December 9, 2020

Planning for a Highly Uncertain 2021 in the Automotive Sector

Back in 2019, if you asked commentators which markets would hypothetically suffer most damage from a prolonged global shutdown, the automotive industry would have been near the top of the list. High fixed costs and capital-intensive operations mean that when factory doors are closed, few industries bleed money as quickly.

COVID-19 has tested the ability of automotive original equipment manufacturers (OEMs) and their suppliers to cope with exaggerated swings in production levels and unprecedented levels of uncertainty. “Some U.S. OEMs, having seen production dip from near 100 percent of capacity down to 25 percent in just a few weeks, then had to ramp production lines back up to 100 percent of capacity in the third quarter,” says Rick Kozole, Alvarez & Marsal (A&M) Managing Director and senior leader in the firm’s global Automotive, Aerospace & Defense, and Industrials team.

Even if consumer demand has generally been stronger than some expected when economies around the world were locked down in the spring, the pandemic has also brought about significant changes to consumer behaviors and buying habits, including lower reliance on mass transportation over the long term. These changes, however, are still in the early stages and are creating new stresses through the supply chain. “OEMs inevitably want to minimize the inventory they have on hand. This creates pressures for Tier 1 and Tier 2 suppliers, as the manufacturers will want to preserve flexibility and agility to ramp production up at short notice,” says Mr. Kozole.

To A&M Managing Director Geoffrey Pollak, monitoring customer health should be another key consideration for OEMs and Tier 1 suppliers: “Manufacturers and suppliers need to prioritize transparency and determine what changes to supplier relationships are necessary to preserve robustness through the supply chain.”

Pressures in automotive supply chains are nothing new, of course. Indeed, the events of recent months may have accelerated existing trends rather than creating entirely new crises. “Manufacturers and suppliers have been grappling with declining diesel sales and a mass pivot to electrification and hybridization for years now,” says A&M Managing Director Andreas Knott. “We expect COVID-19 to provide a new impetus for automakers to speed up their transitions to digital and green technologies.”

Charles Moore, A&M Managing Director, shares the view that the move to electric powertrains has reached a point of no return: “Most OEMs are significantly increasing investment to support electrification over the next five years, and this will force suppliers to make tough investment decisions. With limited capital to deploy, suppliers will have to decide which technologies and customers they will put the most dollars behind.”

Liquidity has not yet caused significant crises for automakers and suppliers, but increased debt loads from debt financing obtained during the pandemic mean that cash flow and lender relationships are likely to be short- and medium-term priorities. In Mr. Kozole’s view, “Corporates should be working closely with lenders now in advance of next year.”

Even though Western governments have generally provided robust fiscal support since the spring, covenants will not be waived forever and repayment holidays will also come to an end. In addition, “Uncertainty around the policy and regulatory agenda on trade and the environment in the U.S. over the next four years is also weighing on boards,” says Mr. Moore.

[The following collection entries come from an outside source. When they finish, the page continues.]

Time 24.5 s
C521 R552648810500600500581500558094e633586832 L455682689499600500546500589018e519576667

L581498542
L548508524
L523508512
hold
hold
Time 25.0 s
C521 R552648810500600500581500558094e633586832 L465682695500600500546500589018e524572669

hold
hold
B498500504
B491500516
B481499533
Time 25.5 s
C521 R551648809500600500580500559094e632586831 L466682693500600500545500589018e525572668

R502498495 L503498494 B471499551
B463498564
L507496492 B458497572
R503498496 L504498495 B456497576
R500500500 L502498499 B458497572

Cash flow may well be a limiting factor in implementing transformations, and the ability to boost free cash flow from operations in order to pay down debt and lay the groundwork for strategic investments will be critical. “Initiatives that rethink footprint or right-size the workforce inevitably come with a cost, and companies that are hamstrung by structural inefficiencies and lower cash flows may not actually be able to deliver the kinds of transformations they want,” says A&M Managing Director Roger Bayly.   

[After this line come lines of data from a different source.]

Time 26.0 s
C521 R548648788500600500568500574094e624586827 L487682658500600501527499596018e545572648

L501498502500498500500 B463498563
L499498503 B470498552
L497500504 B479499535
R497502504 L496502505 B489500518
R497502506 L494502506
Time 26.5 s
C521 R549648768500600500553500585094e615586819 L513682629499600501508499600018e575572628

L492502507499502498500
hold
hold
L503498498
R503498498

To Mr. Knott, the pressures of 2020 are causing OEMs and suppliers to consider ‘sacred cows’ that had not previously been countenanced as part of operational restructurings: “Traditional ‘heritage’ locations, or particularly complex product lines (even if central to the overall brand offer) are all part of the conversation.” Companies up and down the automotive supply chain must plan tactical moves to solidify the balance sheet through uncertain weeks and months ahead, as well as taking into account seismic long-term shifts such as the global transition towards green energy.

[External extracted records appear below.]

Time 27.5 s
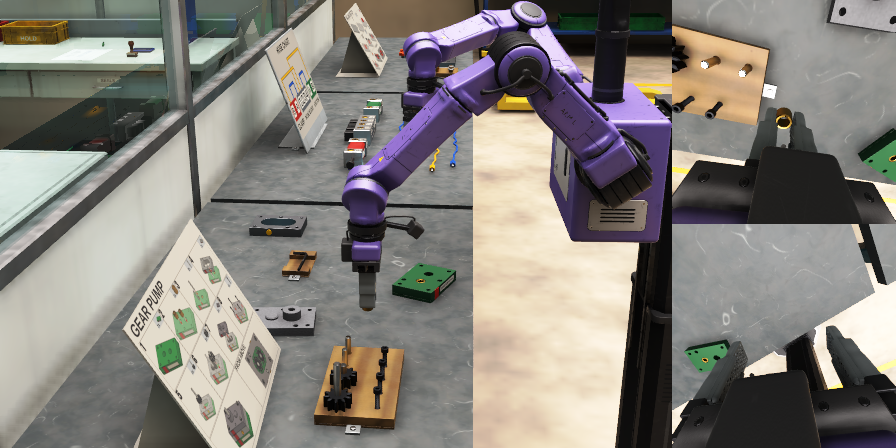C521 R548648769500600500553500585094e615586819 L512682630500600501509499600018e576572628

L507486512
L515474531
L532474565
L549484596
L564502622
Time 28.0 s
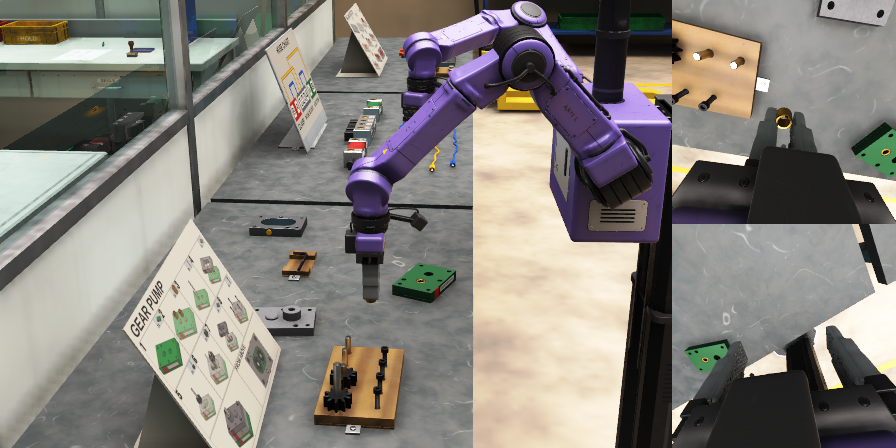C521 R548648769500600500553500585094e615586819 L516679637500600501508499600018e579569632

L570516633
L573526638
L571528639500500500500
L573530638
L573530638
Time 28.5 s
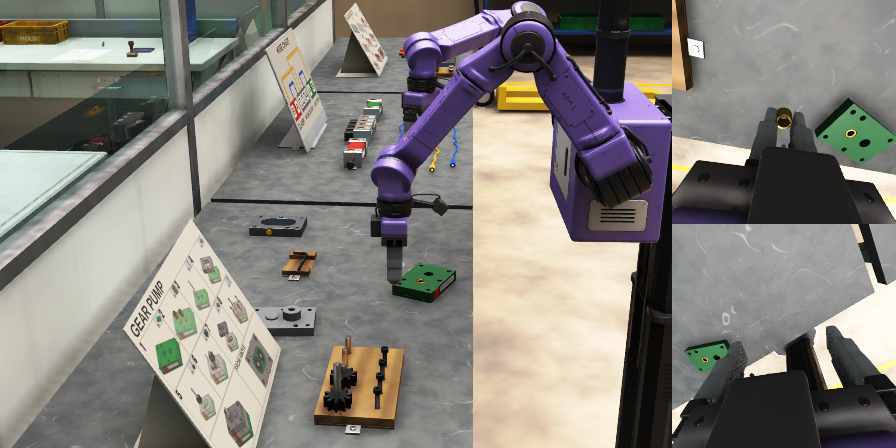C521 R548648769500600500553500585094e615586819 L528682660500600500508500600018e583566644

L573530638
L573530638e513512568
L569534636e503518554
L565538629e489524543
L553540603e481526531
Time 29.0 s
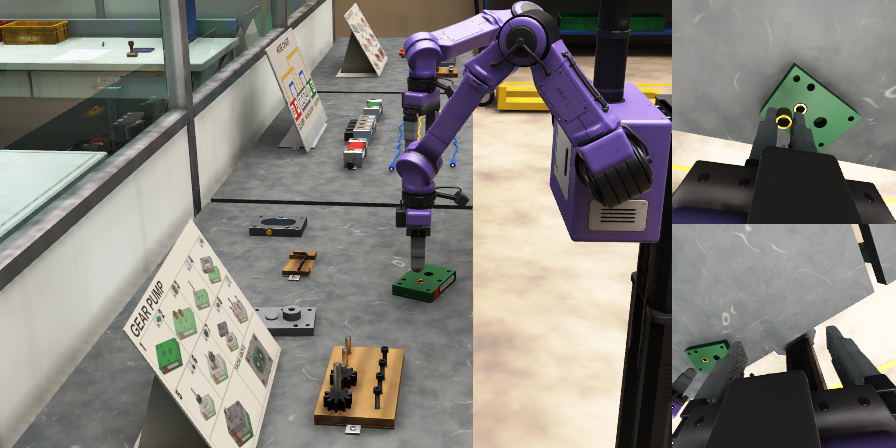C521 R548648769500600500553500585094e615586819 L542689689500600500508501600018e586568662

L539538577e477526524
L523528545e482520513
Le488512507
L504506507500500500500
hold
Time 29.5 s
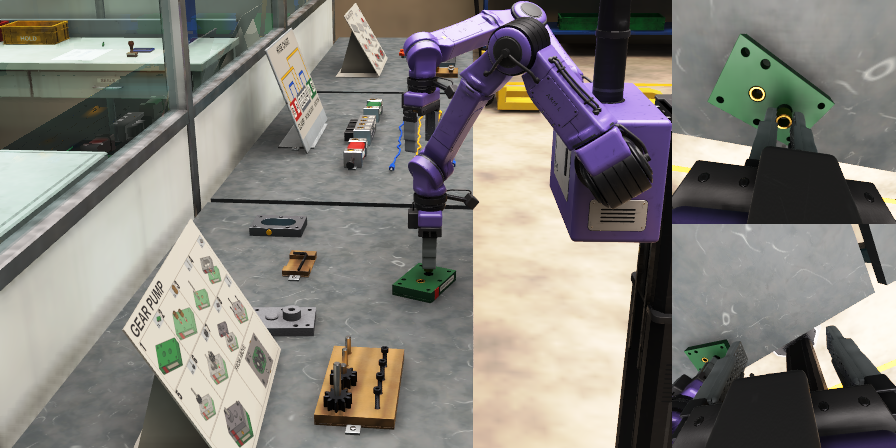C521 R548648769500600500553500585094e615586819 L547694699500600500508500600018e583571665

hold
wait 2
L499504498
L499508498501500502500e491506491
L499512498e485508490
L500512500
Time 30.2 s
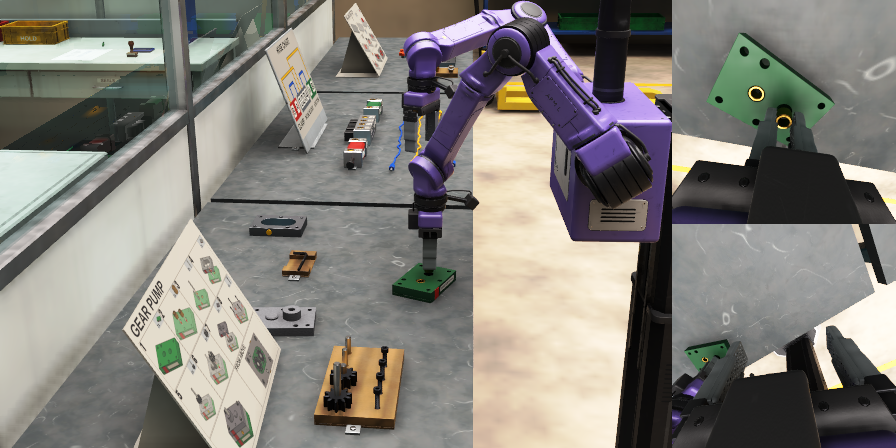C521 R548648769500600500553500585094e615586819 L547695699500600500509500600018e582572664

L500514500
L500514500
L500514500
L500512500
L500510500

As companies prepare for a uniquely uncertain year, executives should be engaged in scenario planning that goes beyond simply profiling demand levels and vehicle volumes. Companies can plan with more certainty by focusing on cash flow and supplier health, fostering greater cohesion through the supply chain. There is no question that automakers and suppliers still face headwinds, though, and companies will need to pull every lever available to ensure stability through 2021.